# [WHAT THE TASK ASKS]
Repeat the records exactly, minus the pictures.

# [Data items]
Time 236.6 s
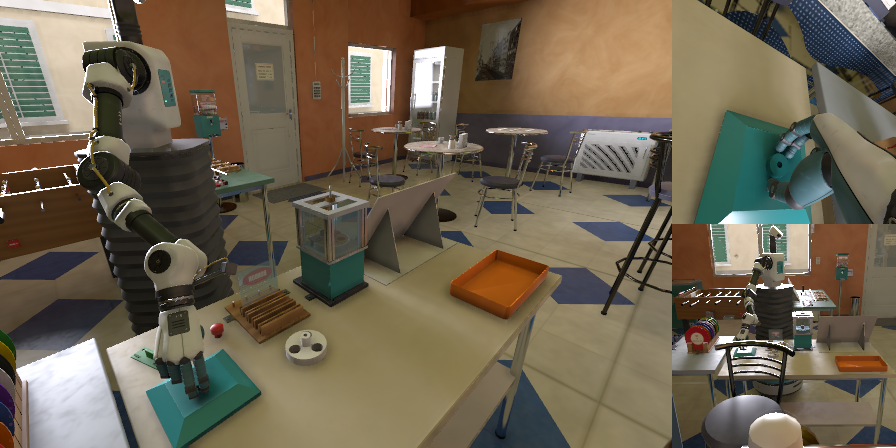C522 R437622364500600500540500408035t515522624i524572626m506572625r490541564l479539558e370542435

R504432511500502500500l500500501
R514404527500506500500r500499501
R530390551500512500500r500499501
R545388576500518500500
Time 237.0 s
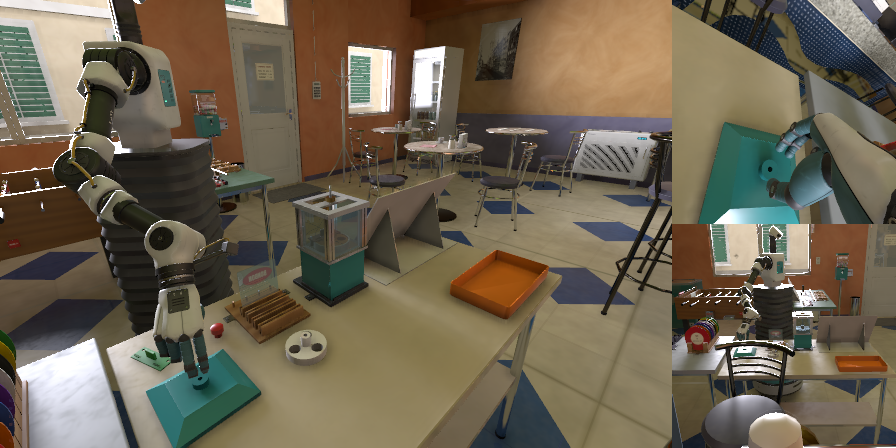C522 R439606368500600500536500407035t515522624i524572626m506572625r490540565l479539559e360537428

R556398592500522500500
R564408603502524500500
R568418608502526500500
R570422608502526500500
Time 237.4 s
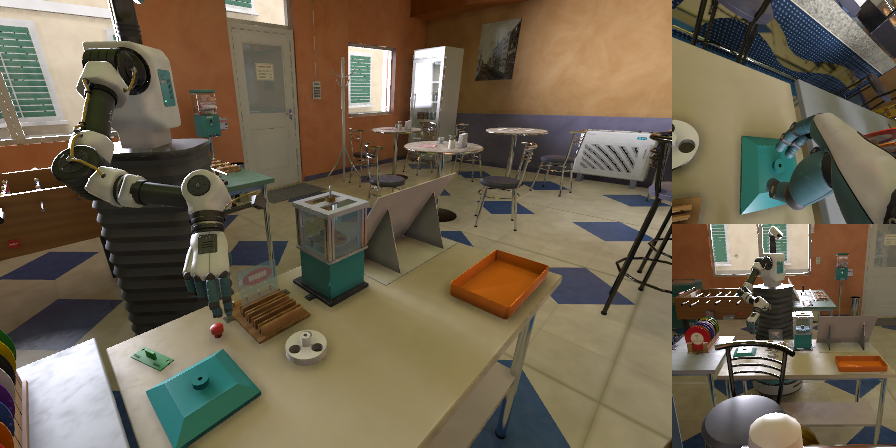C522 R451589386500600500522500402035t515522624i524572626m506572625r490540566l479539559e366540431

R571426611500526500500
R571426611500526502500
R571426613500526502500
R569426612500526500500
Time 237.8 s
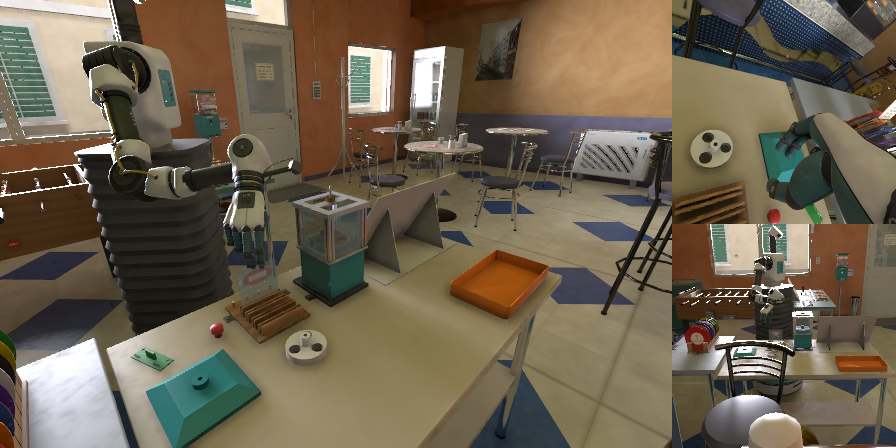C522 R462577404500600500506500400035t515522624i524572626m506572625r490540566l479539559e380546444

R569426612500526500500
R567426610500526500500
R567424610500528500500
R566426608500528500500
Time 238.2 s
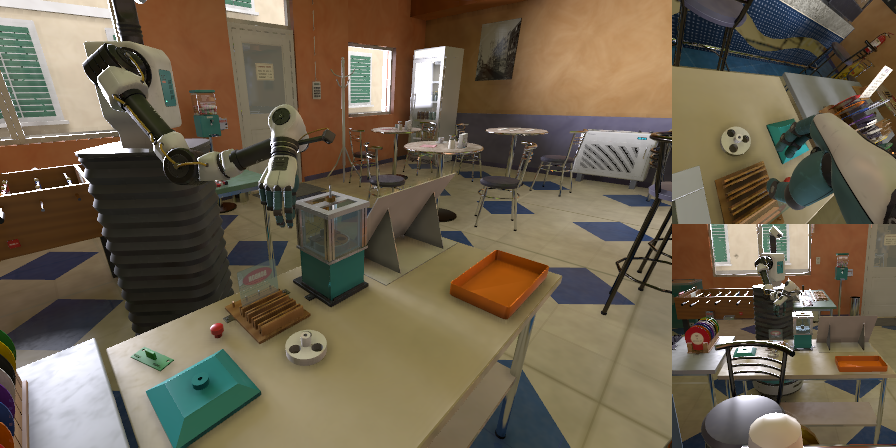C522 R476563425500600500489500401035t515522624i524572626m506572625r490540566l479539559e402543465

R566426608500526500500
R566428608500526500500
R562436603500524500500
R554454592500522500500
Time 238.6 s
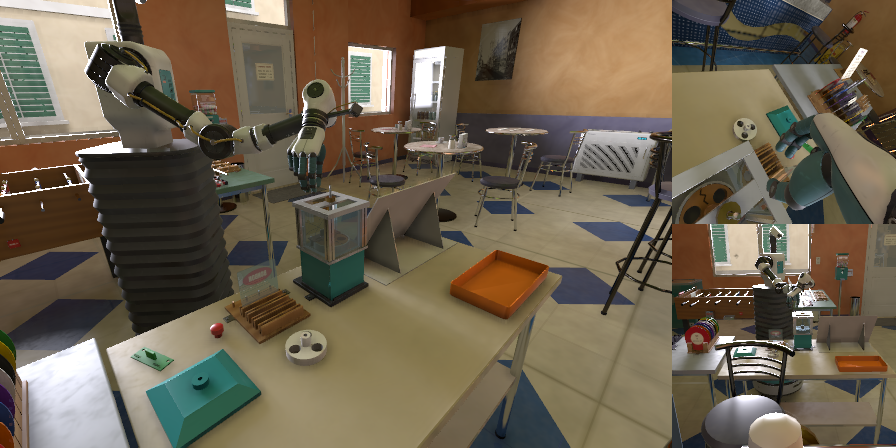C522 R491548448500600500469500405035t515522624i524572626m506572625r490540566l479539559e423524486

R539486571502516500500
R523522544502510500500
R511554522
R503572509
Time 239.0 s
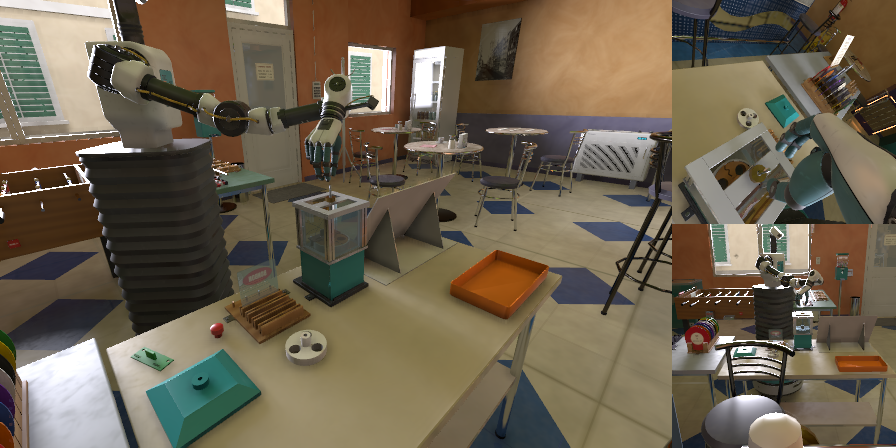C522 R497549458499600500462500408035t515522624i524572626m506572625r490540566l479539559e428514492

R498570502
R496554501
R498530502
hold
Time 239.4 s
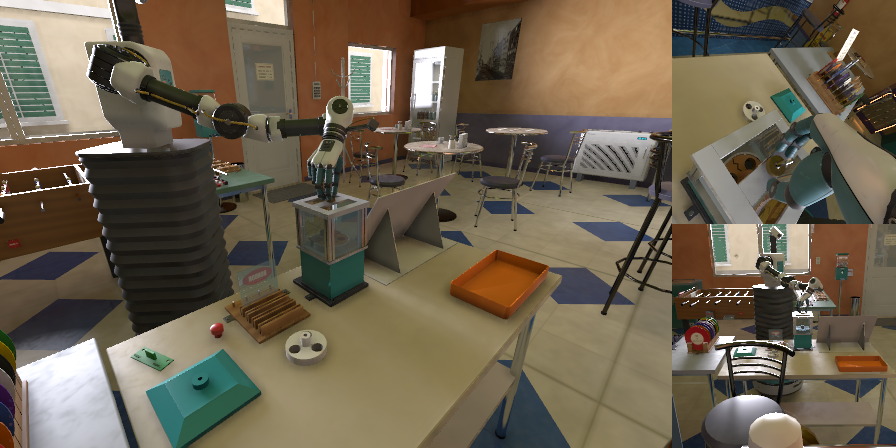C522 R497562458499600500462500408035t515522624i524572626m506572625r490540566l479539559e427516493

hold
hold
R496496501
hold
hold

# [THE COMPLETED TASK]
Time 236.6 s
C522 R437622364500600500540500408035t515522624i524572626m506572625r490541564l479539558e370542435

R504432511500502500500l500500501
R514404527500506500500r500499501
R530390551500512500500r500499501
R545388576500518500500
Time 237.0 s
C522 R439606368500600500536500407035t515522624i524572626m506572625r490540565l479539559e360537428

R556398592500522500500
R564408603502524500500
R568418608502526500500
R570422608502526500500
Time 237.4 s
C522 R451589386500600500522500402035t515522624i524572626m506572625r490540566l479539559e366540431

R571426611500526500500
R571426611500526502500
R571426613500526502500
R569426612500526500500
Time 237.8 s
C522 R462577404500600500506500400035t515522624i524572626m506572625r490540566l479539559e380546444

R569426612500526500500
R567426610500526500500
R567424610500528500500
R566426608500528500500
Time 238.2 s
C522 R476563425500600500489500401035t515522624i524572626m506572625r490540566l479539559e402543465

R566426608500526500500
R566428608500526500500
R562436603500524500500
R554454592500522500500
Time 238.6 s
C522 R491548448500600500469500405035t515522624i524572626m506572625r490540566l479539559e423524486

R539486571502516500500
R523522544502510500500
R511554522
R503572509
Time 239.0 s
C522 R497549458499600500462500408035t515522624i524572626m506572625r490540566l479539559e428514492

R498570502
R496554501
R498530502
hold
Time 239.4 s
C522 R497562458499600500462500408035t515522624i524572626m506572625r490540566l479539559e427516493

hold
hold
R496496501
hold
hold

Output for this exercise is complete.